A unified clasification of Liouville properties and nontrivial solution for fractional elliptic equations with general Hénon-type superquadratic and gradient growth
Hoang-Hung Vo
TL;DR
This work provides a unified Liouville theory for nonlinear nonlocal elliptic equations with weighted and gradient-type nonlinearities, identifying the critical balance $\gamma+p=2s$ that separates regimes of rigidity and existence. The authors develop a fractional Bernstein transform and nonlocal maximum principles to obtain gradient controls and rigidity in the supercritical and critical cases, and construct explicit radially symmetric subcritical solutions with precise decay in the subcritical regime.

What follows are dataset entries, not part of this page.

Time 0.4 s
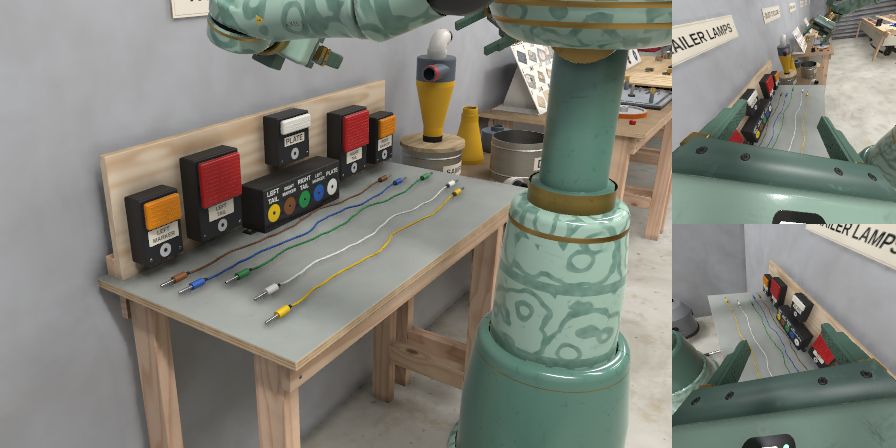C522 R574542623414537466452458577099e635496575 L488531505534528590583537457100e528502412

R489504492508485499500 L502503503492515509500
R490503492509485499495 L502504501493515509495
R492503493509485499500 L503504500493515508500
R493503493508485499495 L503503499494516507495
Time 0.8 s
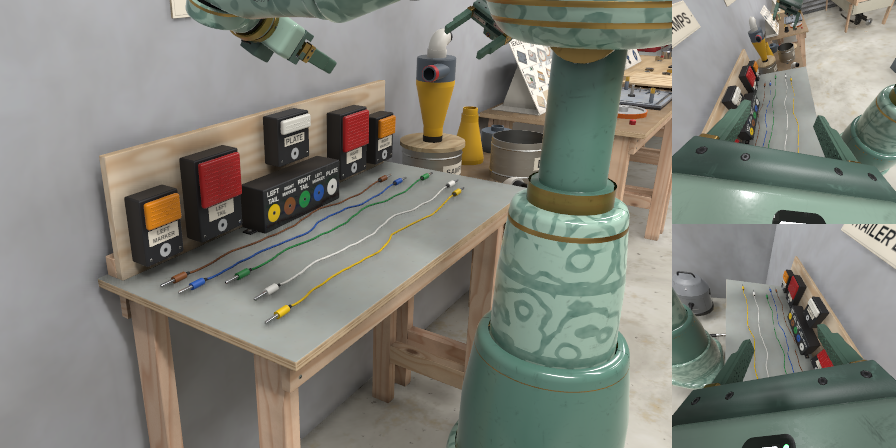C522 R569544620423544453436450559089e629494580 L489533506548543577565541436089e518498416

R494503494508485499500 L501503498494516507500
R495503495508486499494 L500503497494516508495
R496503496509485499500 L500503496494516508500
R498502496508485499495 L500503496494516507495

They further establish radial symmetry and uniqueness for bounded positive solutions via integral moving planes, and develop barrier methods to obtain existence in the subcritical range, including sharp two-sided decay profiles $u(x)\sim (1+|x|^2)^{-\beta}$ with $\beta=\frac{2s+\gamma-p}{1-p}>0$. The results unify and extend recent Liouville-type analyses for nonlocal problems, providing a framework applicable across polynomial, logarithmic, exponential, and singular nonlinearities, and connect to broader themes in fractional diffusion and nonlocal geometry.
Abstract
We investigate Liouville-type results, existence, uniqueness and symmetry to the solution of nonlinear nonlocal elliptic equations of the form \[ Lu = |x|^γ\,H(u)\,G(\nabla u), \qquad x\in\R^n, \] where $L$ is a symmetric, translation-invariant, uniformly elliptic integro--differential operator of order $2s\in(0,2)$, and $H,G$ satisfy general structural and growth conditions. A unified analytical framework is developed to identify the precise critical balance $γ+p=2s$, which separates the supercritical, critical, and subcritical situations. In the supercritical case $γ+p>2s$, the diffusion dominates the nonlinear term and every globally defined solution with subcritical growth must be constant; in the critical case $γ+p=2s$, all bounded positive solutions are constant, showing that the nonlocal diffusion prevents the formation of nontrivial equilibria; in the subcritical case $γ+p<2s$, we are able construct a unique, positive, radially symmetric, and monotone entire solution with explicit algebraic decay \[ u(x)\sim (1+|x|^2)^{-β}, \qquad β=\frac{2s+γ-p}{1-p}>0. \] The proofs rely on new nonlocal analytical techniques, including quantitative cutoff estimates for general integro--differential kernels, a fractional Bernstein-type transform providing pointwise gradient control, and moving plane and sliding methods formulated in integral form to establish symmetry and uniqueness. The current investigation provides an equivalent and unifying contribution to Liouville properties and related existence results, comparable to the recent deep studies of Chen--Dai--Qin~\cite{Chen2023} and Biswas--Quaas--Topp~\cite{Biswas2025} on this direction.